4. Pretty URLs

CouchDB incorporates a straightforwards URL routing and rewriting engine. While it is not as comprehensive as a front-end proxy, it caters for most needs out of the box, including using virtual hostnames to map URLs to specific databases, and provides more complex use cases through a rewriting engine.

This post has a detailed example of a combined vhost and rewriter configuration.

4.1. Virtual Hosts

CouchDB, since 0.11.0, can map requests to different locations based on the Host header, even if they arrive on the some inbound IP address.

This allows different virtual hosts on the same machine to map to different databases or design documents, etc. The most common use case is to map a virtual host to a Rewrite Handler, to provide full control over the application’s URIs.

To add a virtual host, add a CNAME pointer to the DNS for your domain name. For development and testing, it is sufficient to add an entry in the hosts file, typically /etc/hosts` on Unix-like operating systems:

# CouchDB vhost definitions, refer to local.ini for further details
127.0.0.1       sofa.couchdb

Test that this is working:

$ ping sofa.couchdb
PING sofa.couchdb (127.0.0.1) 56(84) bytes of data.
64 bytes from localhost.localdomain (127.0.0.1): icmp_req=1 ttl=64 time=0.025 ms
64 bytes from localhost.localdomain (127.0.0.1): icmp_req=2 ttl=64 time=0.051 ms
^C

Finally, add an entry to your configuration file in the [vhosts] section:

[vhosts]
sofa.couchdb:5984 = /sofa/_design/sofa/_rewrite

If your CouchDB is listening on the default HTTP port, or is sitting behind a proxy, then don’t specify a port number in the vhost key.

With the above setup, a request to http://sofa.couchdb:5984/sweet-o will be mapped to http://127.0.0.1:5984/sofa/_design/sofa/_rewrite/sweet-o

New in version 0.11.0: added vhosts functionality

4.2. HTTP Rewrite Handler

Following on from virtual hosts, CouchDB includes a custom URL rewriter. All rewriting is done from /dbname/_design/ddocname/_rewrite by default.

The rewriter is flexible, and can handle methods and custom query formats.

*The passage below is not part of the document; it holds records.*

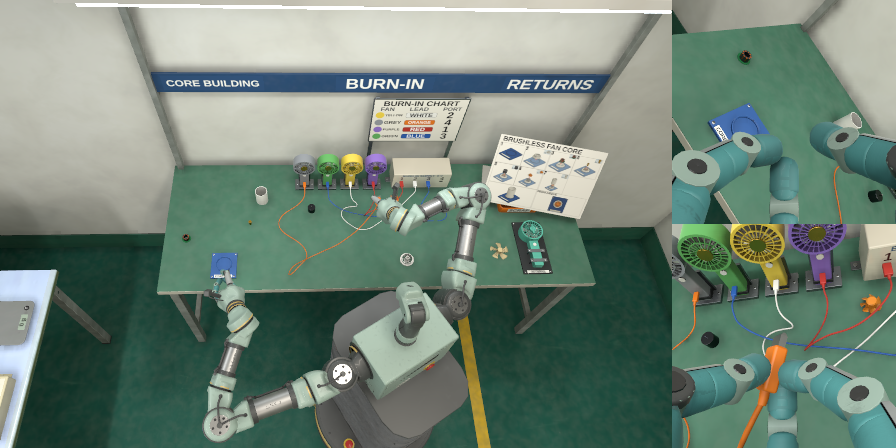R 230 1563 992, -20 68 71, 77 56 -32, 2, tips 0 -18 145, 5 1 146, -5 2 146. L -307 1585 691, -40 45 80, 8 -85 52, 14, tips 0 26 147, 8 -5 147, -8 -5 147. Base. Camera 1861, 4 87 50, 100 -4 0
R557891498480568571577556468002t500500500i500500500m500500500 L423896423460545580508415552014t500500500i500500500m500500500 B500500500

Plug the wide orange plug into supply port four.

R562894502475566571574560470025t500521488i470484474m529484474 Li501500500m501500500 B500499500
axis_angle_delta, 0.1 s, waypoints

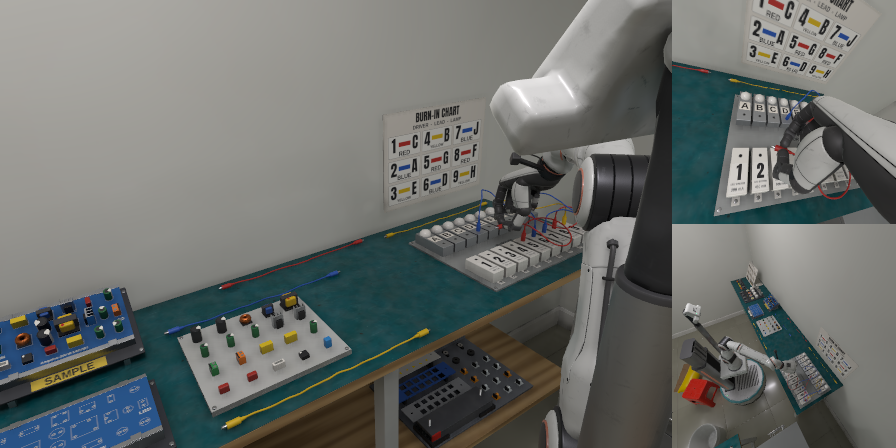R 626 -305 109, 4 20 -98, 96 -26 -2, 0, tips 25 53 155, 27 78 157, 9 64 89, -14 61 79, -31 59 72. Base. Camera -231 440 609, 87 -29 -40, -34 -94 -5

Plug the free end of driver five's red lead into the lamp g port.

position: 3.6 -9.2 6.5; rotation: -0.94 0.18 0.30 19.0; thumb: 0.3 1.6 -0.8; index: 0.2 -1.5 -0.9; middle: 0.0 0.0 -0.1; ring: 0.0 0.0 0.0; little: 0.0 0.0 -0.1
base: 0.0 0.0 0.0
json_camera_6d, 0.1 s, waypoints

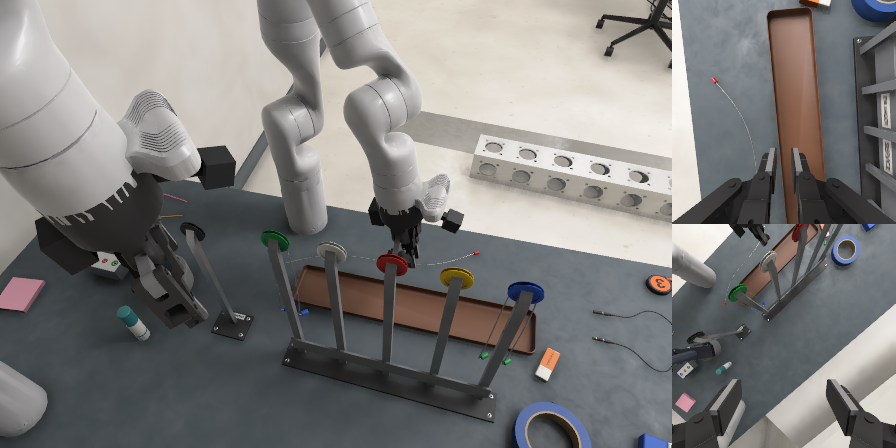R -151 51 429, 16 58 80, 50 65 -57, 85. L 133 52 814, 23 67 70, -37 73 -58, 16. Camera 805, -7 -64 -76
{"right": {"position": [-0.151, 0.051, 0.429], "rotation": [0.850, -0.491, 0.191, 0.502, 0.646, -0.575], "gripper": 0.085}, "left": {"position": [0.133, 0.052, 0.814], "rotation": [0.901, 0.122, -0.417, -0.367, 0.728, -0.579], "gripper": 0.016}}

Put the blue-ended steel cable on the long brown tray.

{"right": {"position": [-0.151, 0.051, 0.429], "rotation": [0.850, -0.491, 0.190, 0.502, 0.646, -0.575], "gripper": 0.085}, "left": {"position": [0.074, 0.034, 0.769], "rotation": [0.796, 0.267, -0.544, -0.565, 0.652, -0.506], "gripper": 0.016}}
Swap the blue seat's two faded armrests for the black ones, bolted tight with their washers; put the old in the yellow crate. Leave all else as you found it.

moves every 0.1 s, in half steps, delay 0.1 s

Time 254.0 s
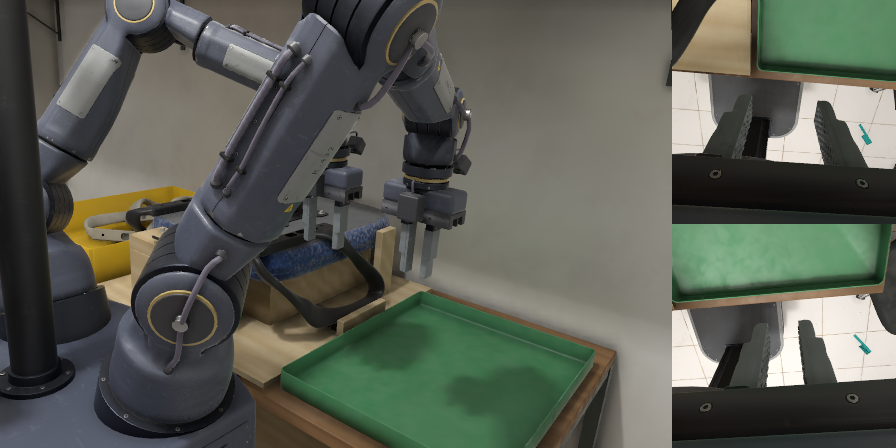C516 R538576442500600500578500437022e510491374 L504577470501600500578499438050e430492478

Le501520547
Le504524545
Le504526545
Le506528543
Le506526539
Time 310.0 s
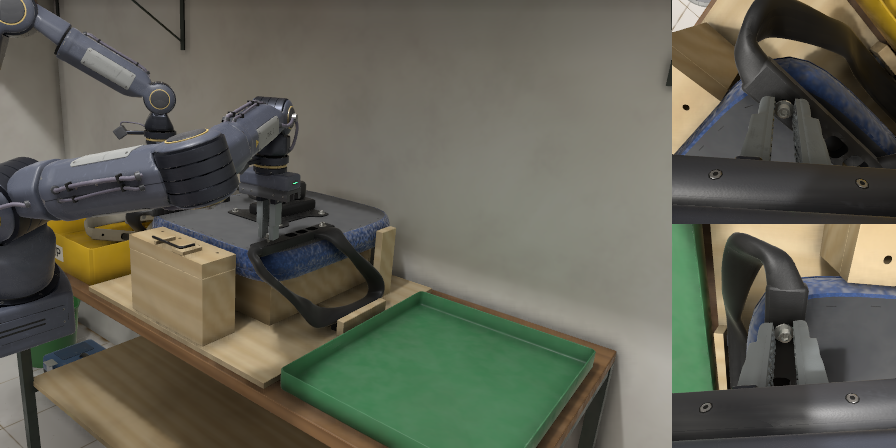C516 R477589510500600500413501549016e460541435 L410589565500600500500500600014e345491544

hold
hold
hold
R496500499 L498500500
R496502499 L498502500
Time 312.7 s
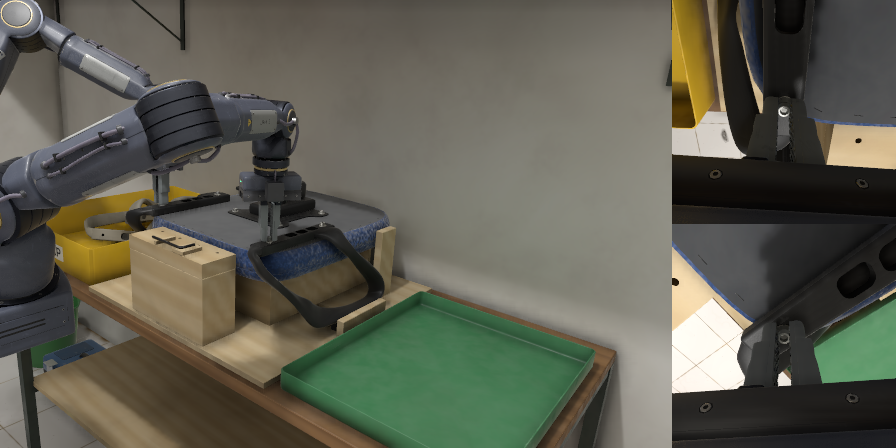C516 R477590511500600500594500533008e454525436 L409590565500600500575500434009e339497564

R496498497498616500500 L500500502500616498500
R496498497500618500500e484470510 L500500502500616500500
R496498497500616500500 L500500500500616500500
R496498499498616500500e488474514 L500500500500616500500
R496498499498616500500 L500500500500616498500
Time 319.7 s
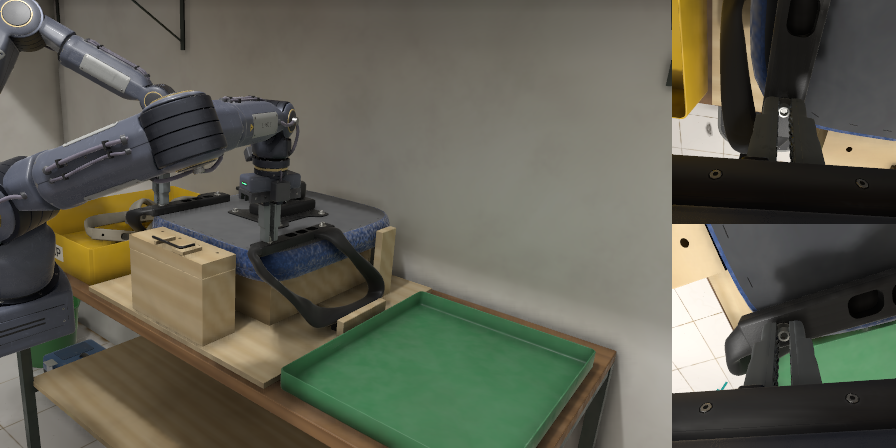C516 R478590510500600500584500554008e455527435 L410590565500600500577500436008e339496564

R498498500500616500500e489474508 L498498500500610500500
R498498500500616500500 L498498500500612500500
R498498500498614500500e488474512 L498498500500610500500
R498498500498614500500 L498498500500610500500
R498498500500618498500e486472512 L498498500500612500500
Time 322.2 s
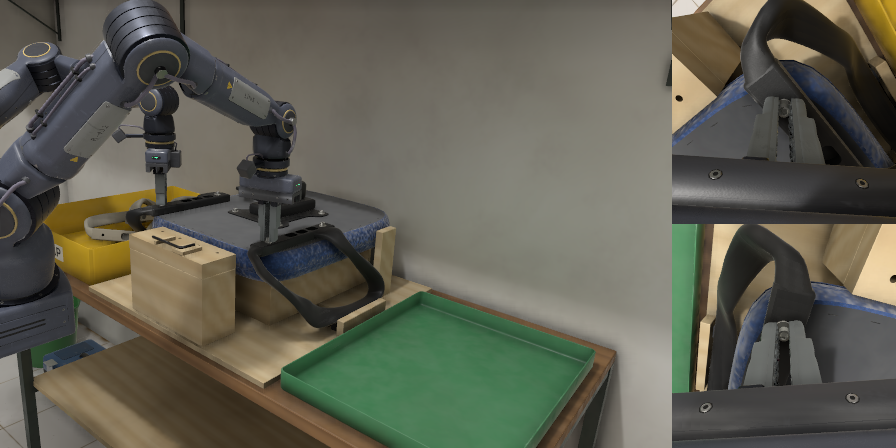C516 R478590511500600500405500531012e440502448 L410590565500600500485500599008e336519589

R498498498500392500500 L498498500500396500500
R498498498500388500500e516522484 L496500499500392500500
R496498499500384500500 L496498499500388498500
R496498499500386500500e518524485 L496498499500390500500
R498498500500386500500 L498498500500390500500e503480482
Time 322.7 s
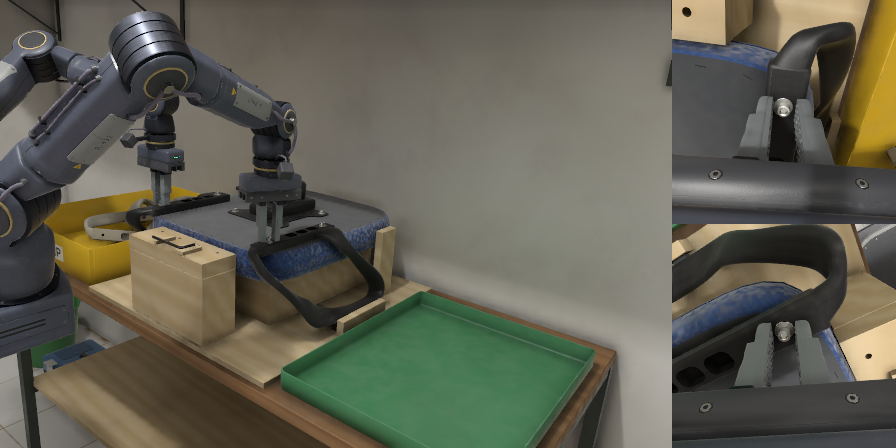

Each rule should be in the rewrites top-level key of the design doc. Example of a complete rule :

{
    ....
    "rewrites": [
    {
        "from": "",
        "to": "index.html",
        "method": "GET",
        "query": {}
    }
    ]
}

from: is the path rule used to bind current uri to the rule. It uses pattern matching for that.

to: rule to rewrite an url. It can contain variables depending on binding variables discovered during pattern matching and query args (url args and from the query member.)

method: method to bind the request method to the rule. If method is missing, any method will be matched in the rewrite.

query: optional query arguments, that may contain dynamic variables, by binding keys in the to be used with the matching URL.

to and from are paths with patterns. The pattern can be strings starting with : or *, for example /somepath/:var/*.

The pattern matching is done by first matching the request method to a rule. Then it will try to match the path to one specific rule. If no rule match, then a 404 error is displayed.

The path is converted into an erlang list, by regex splitting on /. Each variable is converted into an atom. The subsequent pattern matching step is done by splitting / in the request url into a list of atoms. A string pattern will match the equivalent token. The * atom will match any number of tokens, but may only be present as the last pattern in the path. If all tokens are matched, and all path terms have been consumed, then the overall path specification matches.

Once a matching from rule is found we rewrite the request url using the from, to, and query members. Each identified token will be reused within the rule, and in the subsequent query if required. The identified tokens are matched to the rule and will replace var. If * is found in the rule it will contain any remaining suffix.

The rewriter is re-entrant, and has a configurable recursion limit, set by default at 100.